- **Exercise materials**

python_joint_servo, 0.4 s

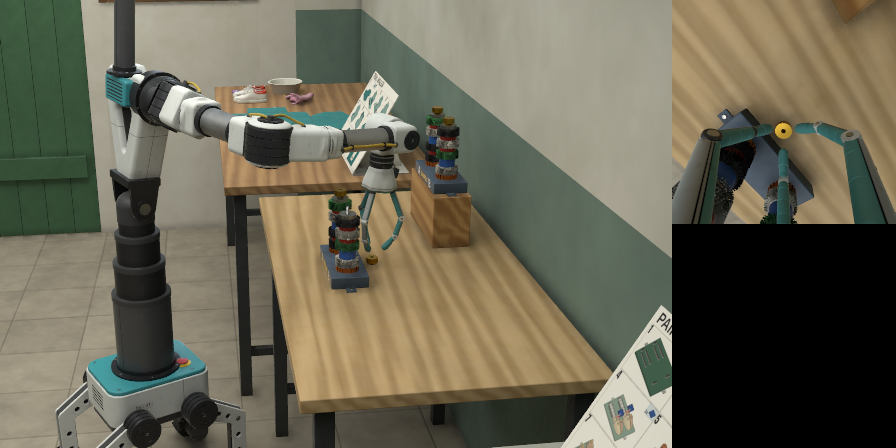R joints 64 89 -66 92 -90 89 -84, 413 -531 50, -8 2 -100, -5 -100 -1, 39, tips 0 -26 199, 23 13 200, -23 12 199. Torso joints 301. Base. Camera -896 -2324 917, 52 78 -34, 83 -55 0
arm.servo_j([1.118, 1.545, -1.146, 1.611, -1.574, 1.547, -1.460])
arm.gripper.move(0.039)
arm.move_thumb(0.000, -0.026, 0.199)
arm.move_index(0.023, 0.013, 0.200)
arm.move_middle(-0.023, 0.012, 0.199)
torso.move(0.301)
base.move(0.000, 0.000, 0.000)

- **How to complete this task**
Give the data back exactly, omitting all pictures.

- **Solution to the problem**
python_joint_servo, 0.4 s

R joints 64 89 -66 92 -90 89 -84, 413 -531 50, -8 2 -100, -5 -100 -1, 39, tips 0 -26 199, 23 13 200, -23 12 199. Torso joints 301. Base. Camera -896 -2324 917, 52 78 -34, 83 -55 0
arm.servo_j([1.118, 1.545, -1.146, 1.611, -1.574, 1.547, -1.460])
arm.gripper.move(0.039)
arm.move_thumb(0.000, -0.026, 0.199)
arm.move_index(0.023, 0.013, 0.200)
arm.move_middle(-0.023, 0.012, 0.199)
torso.move(0.301)
base.move(0.000, 0.000, 0.000)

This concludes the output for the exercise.